Whichever camp you’re in, at least the commands below may prove helpfull if you want to quickly build the newest stable version of HAProxy.
1
| sudo apt install build-essential libpcre2-dev zlib1g-dev git wget
|
Now I’m giving you the commands that use links that are currently up to date, but if you’re reading this later on you’ll need to replace the version numbers with newer ones.
1
2
3
4
5
6
7
8
9
10
11
12
| su
cd /usr/local/src/
git clone git://git.openssl.org/openssl.git
cd openssl
git branch -a
# Use the latest stable branch from all branches
git checkout OpenSSL_1_1_1-stable
# Rpath is needed for haproxy.
./config -Wl,-rpath=/opt/openssl-1.1.1/lib --prefix=/opt/openssl-1.1.1 --openssldir=/opt/openssl-1.1.1 shared no-ssl3
make
make test
make install
|
1
2
3
4
5
6
7
8
9
10
11
| su
cd /usr/local/src/
git clone https://git.haproxy.org/git/haproxy.git
cd haproxy
git tag
# change v2.0.0 to the latest stable version from git tag.
git checkout v2.0.0
# Read the INSTALL file for what the `make` command parameters do and tailor them to your own needs. Below is what I used.

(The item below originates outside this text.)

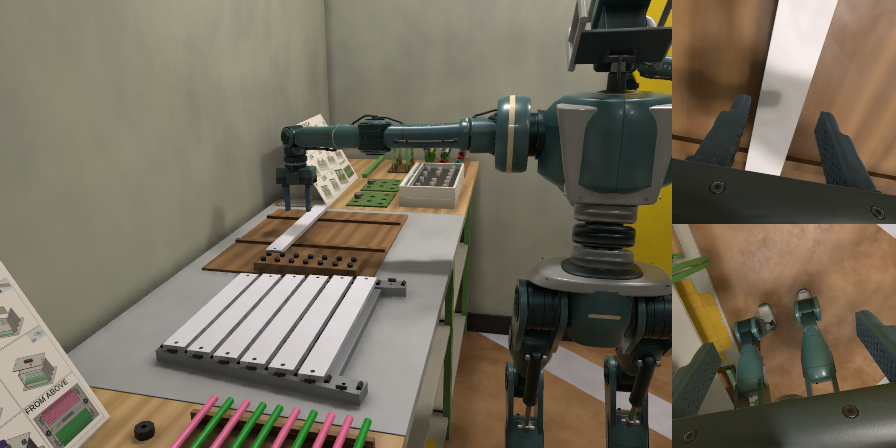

# Use CPU=native if you're not in a virtualized enviroment. Systemd requires `sudo apt-get install libsystemd-dev`
make TARGET=linux_glibc CPU=generic USE_PCRE2_JIT=1 USE_PCRE2_JIT=1 USE_OPENSSL=1 SSL_LIB=/opt/openssl-1.1.1/lib SSL_INC=/opt/openssl-1.1.1/include USE_ZLIB=1 USE_LIBCRYPT=1 USE_LINUX_TPROXY=1 USE_LINUX_SPLICE=1 USE_SYSTEMD=1 USE_CRYPT_H=1
make install
|
If ou cannot call haproxy --help
yet, then use the following enviroment variable LD_LIBRARY_PATH=/opt/openssl-1.1.1/lib/ haproxy --help
.
Configuration
Systemd service:
1
2
3
4
5
6
7
8
9
10
11
12
13
14
15
16
17
18
| # /etc/systemd/system/haproxy.service
[Unit]
Description=HAProxy
After=network.target
[Service]
# LD_LIBRARY_PATH might not be needed if it works straight away for you.
Environment="LD_LIBRARY_PATH=/opt/openssl-1.1.1/lib/" "CONFIG=/etc/haproxy" "PIDFILE=/var/run/haproxy.pid"

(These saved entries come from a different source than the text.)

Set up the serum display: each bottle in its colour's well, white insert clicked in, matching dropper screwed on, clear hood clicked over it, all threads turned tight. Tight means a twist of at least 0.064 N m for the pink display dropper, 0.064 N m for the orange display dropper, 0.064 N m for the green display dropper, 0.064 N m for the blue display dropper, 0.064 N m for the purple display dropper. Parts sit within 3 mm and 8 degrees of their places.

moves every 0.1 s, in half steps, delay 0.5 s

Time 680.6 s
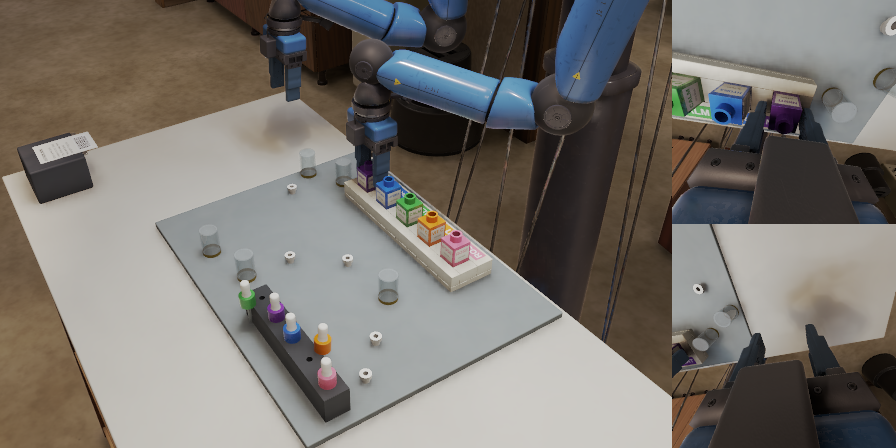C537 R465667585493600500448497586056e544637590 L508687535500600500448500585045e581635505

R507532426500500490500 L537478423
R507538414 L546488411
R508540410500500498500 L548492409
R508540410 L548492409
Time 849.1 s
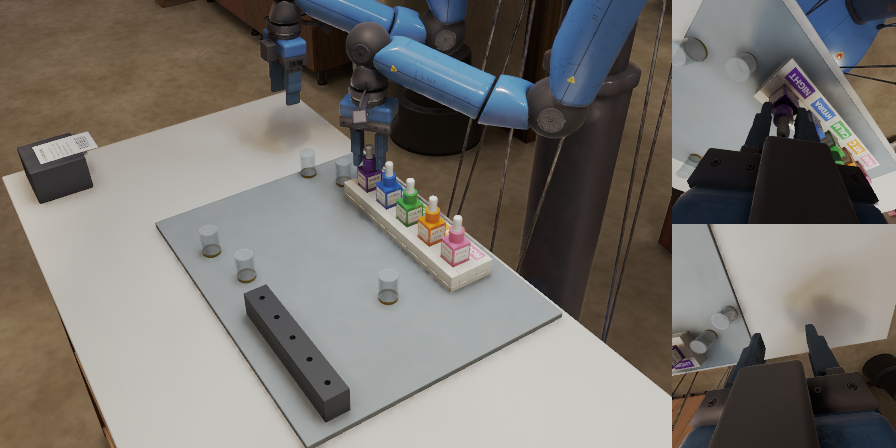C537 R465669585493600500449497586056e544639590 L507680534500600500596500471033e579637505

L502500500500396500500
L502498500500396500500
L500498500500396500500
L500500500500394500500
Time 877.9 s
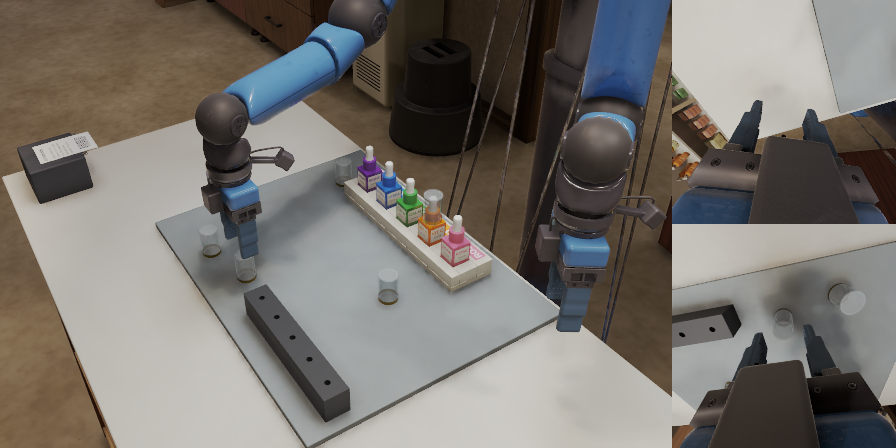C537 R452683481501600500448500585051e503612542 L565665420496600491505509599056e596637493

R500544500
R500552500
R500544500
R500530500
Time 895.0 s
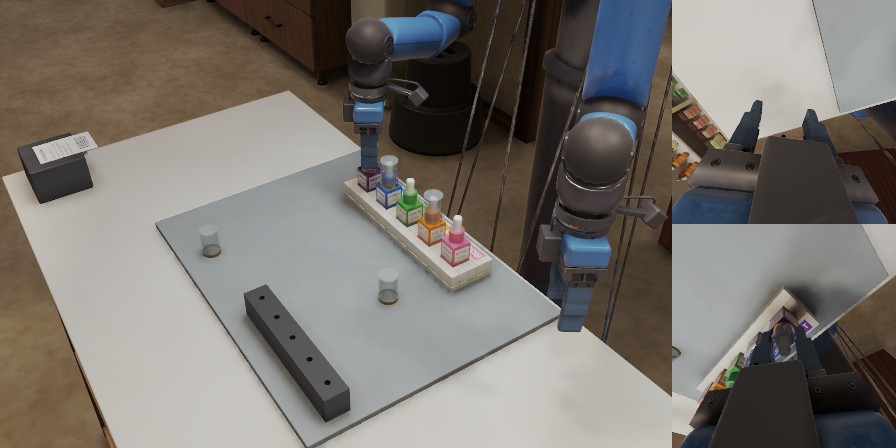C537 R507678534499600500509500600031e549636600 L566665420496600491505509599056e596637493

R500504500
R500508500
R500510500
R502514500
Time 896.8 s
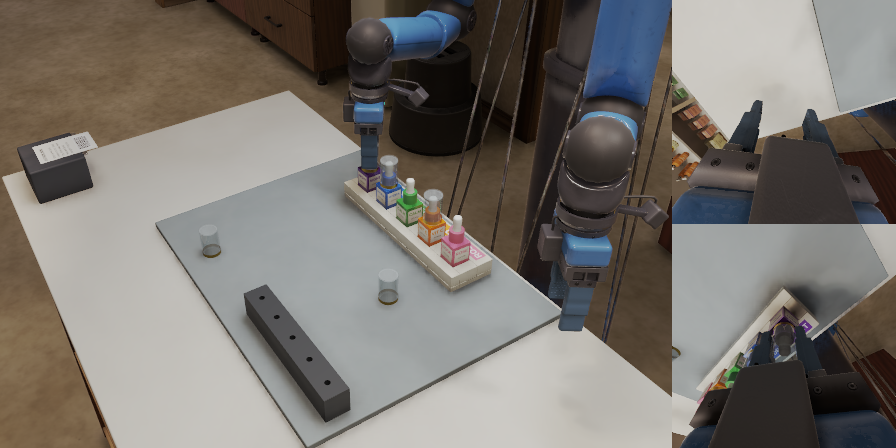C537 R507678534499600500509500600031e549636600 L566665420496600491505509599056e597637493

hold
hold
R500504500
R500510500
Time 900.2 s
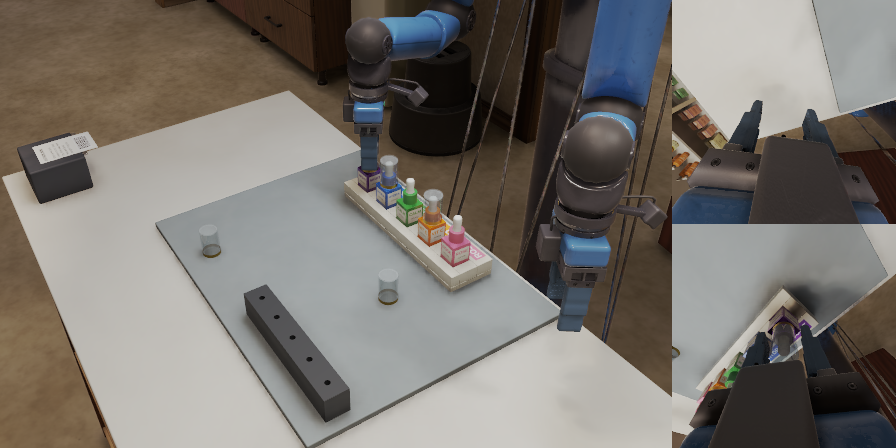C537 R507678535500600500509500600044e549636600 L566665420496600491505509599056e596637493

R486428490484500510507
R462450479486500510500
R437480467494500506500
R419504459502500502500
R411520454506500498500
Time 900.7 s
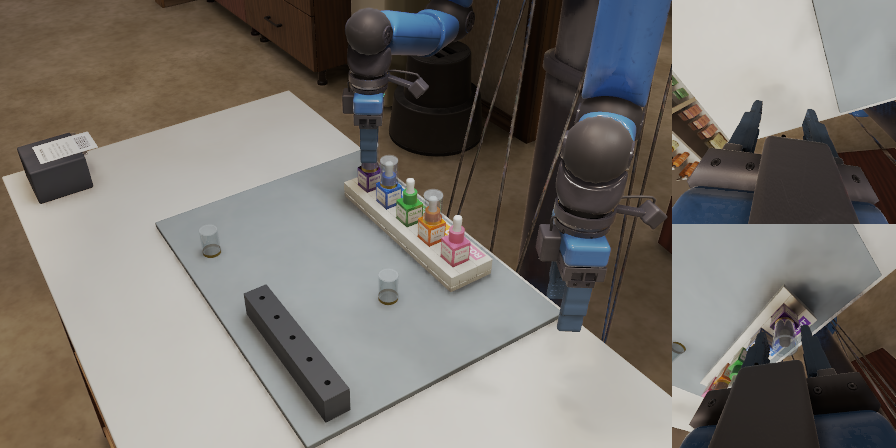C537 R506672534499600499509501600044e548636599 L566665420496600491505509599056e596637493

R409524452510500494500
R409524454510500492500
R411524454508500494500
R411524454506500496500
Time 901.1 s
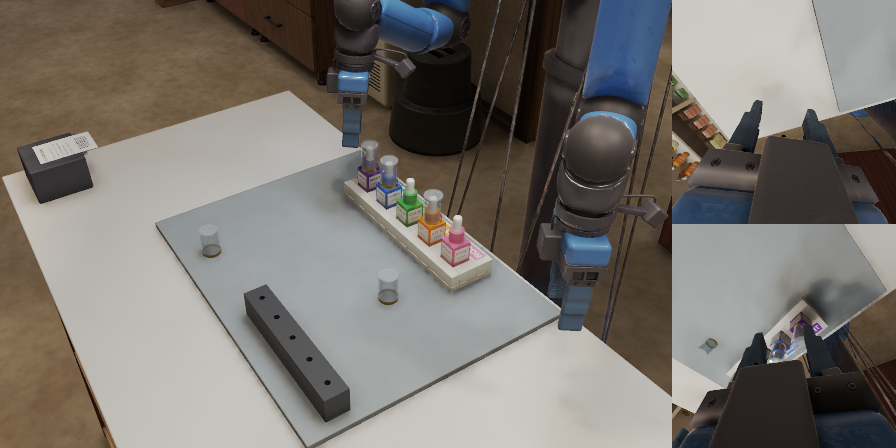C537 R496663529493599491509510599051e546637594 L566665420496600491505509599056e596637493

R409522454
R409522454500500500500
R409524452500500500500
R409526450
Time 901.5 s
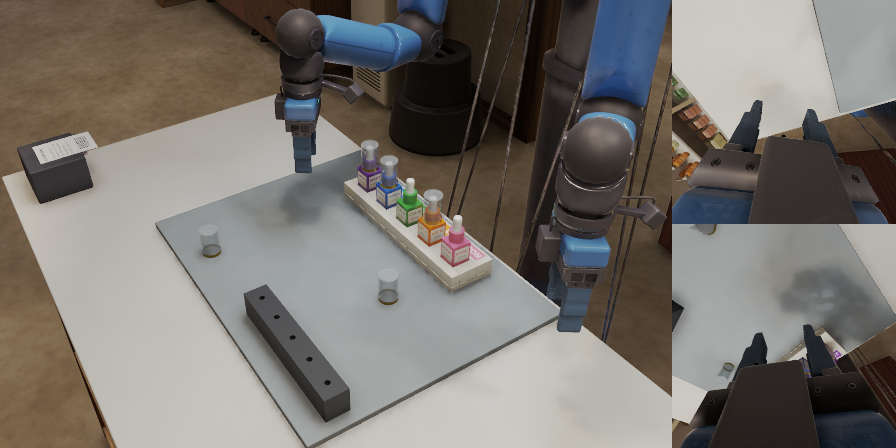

ExecStartPre=/usr/local/sbin/haproxy -f $CONFIG -c -q
ExecStart=/usr/local/sbin/haproxy -Ws -f $CONFIG -p $PIDFILE
ExecReload=/usr/local/sbin/haproxy -f $CONFIG -c -q
ExecReload=/bin/kill -USR2 $MAINPID
KillMode=mixed
Restart=always
Type=notify
[Install]
WantedBy=multi-user.target
|
1
2
3
4
| mkdir /etc/haproxy
mkdir /etc/haproxy/conf
mkdir /etc/haproxy/certs
vim /etc/haproxy/conf/default.cfg
|
Then to just write the HAProxy config… Easier said that done for me, since I knew pretty much nothing about how HAProxy does things.

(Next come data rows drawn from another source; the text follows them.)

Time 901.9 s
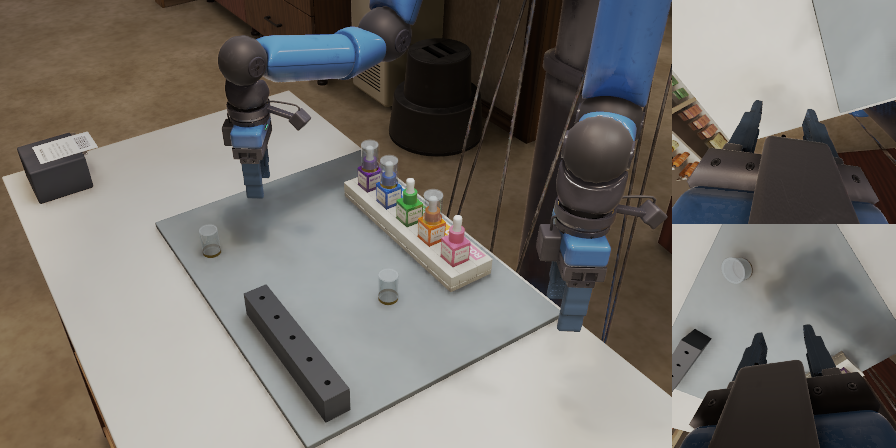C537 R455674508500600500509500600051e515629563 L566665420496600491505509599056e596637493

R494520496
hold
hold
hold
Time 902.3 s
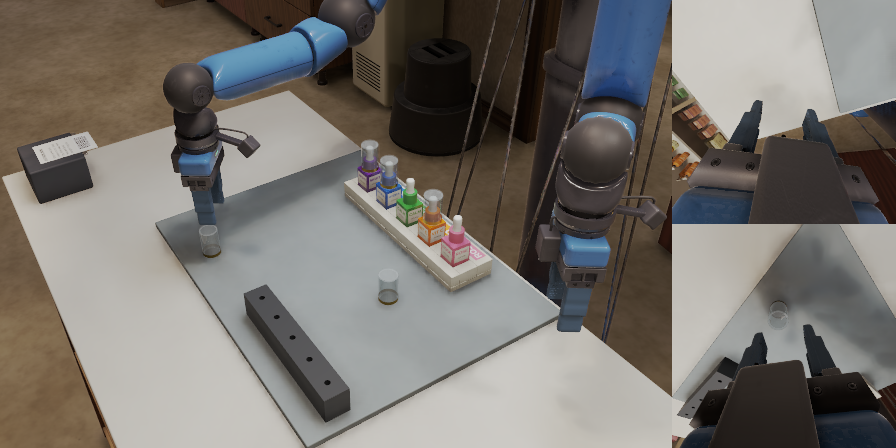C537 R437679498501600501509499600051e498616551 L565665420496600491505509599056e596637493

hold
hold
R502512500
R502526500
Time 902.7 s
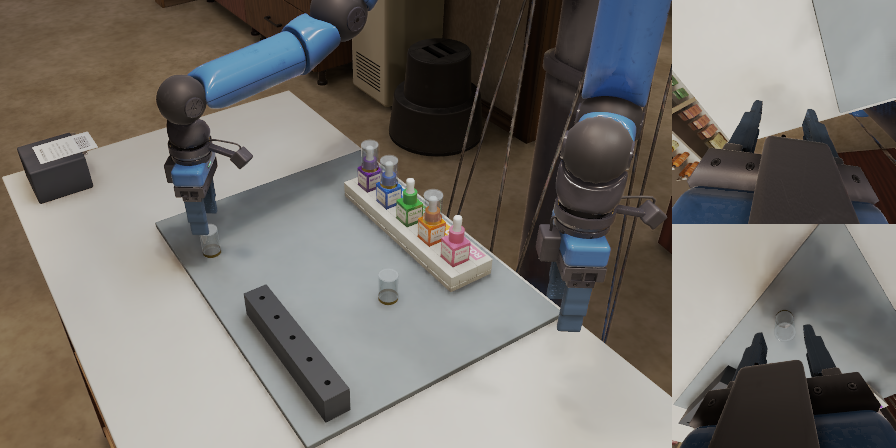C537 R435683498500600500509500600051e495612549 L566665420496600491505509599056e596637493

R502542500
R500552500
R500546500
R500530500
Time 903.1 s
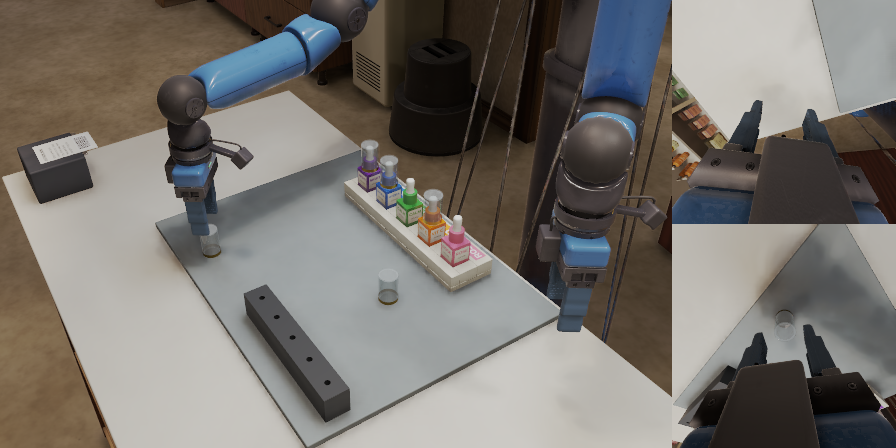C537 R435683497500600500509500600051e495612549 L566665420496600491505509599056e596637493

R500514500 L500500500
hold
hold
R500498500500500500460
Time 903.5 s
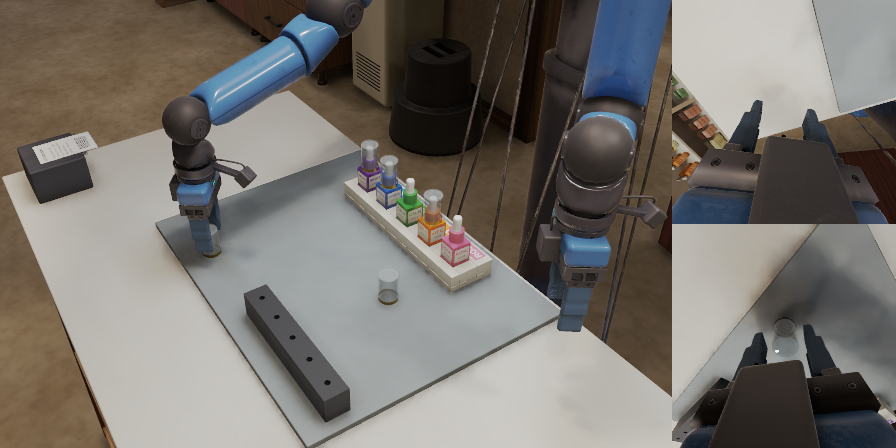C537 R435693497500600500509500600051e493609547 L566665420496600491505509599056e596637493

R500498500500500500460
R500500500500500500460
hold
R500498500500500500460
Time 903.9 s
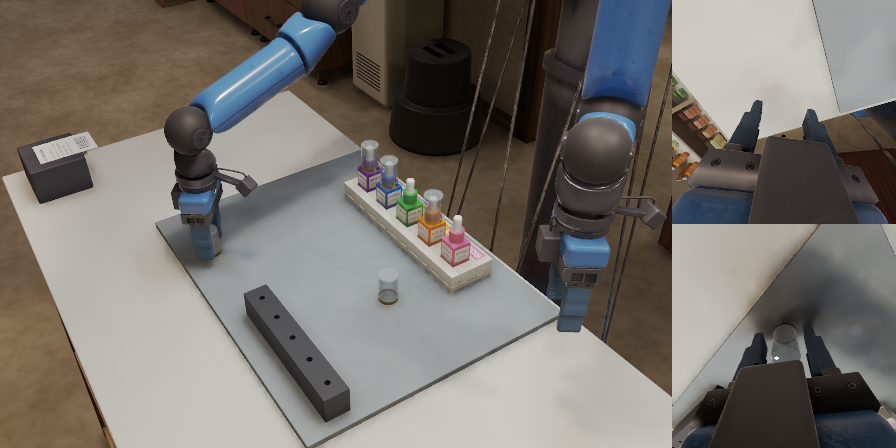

I spent hours trying to get it to work the way I wanted: Ignore requests without SNI, and serve multiple domains and multiple subdomains flexibly.
Below is what I finally have as of writing this:
1
2
3
4
5
6
7
8
9
10
11
12
13
14
15
16
17
18
19
20
21
22
23
24
25
26
27
28
29
30
31
32
33
34
35
| # Now in /etc/haproxy/conf/anyfilename
global
maxconn 4096
tune.ssl.default-dh-param 2048
ssl-dh-param-file /etc/haproxy/dhparams.pem
ssl-default-bind-options no-sslv3 no-tls-tickets
ssl-default-bind-ciphers DHE-RSA-AES256-GCM-SHA384:DHE-RSA-AES256-SHA256:ECDHE-RSA-AES256-GCM-SHA384:ECDHE-RSA-AES256-SHA384:DHE-RSA-CAMELLIA256-SHA:DHE-RSA-AES256-SHA:ECDHE-RSA-AES256-SHA
#debug
defaults
mode http
timeout http-request 5s
timeout connect 5s
timeout client 15s
timeout server 30s
option http-server-close
frontend http-redirect
bind *:80
redirect scheme https code 301
frontend https-in
bind *:443 ssl strict-sni crt /etc/haproxy/certs/
option forwardfor
# It matches if the HTTP Host: field mentions any of the hostnames (after the '-i')
acl use_lighttpd hdr(host) -i blog.ljoonal.xyz tos.ljoonal.xyz
use_backend lighttpd if use_lighttpd
errorfile 503 /var/www/html/index.html
backend lighttpd
option forwardfor
server lighttpd localhost:8080
|
It’s probably not good at all, but hey, it works! I excluded setting up lighttpd, or any other service to work as the backend, because that’s not really relevant to lighttpd.
PS, here’s a protip: run haproxy -c -V -f /etc/haproxy/conf/
to see if your configuration works before restarting or reloading it!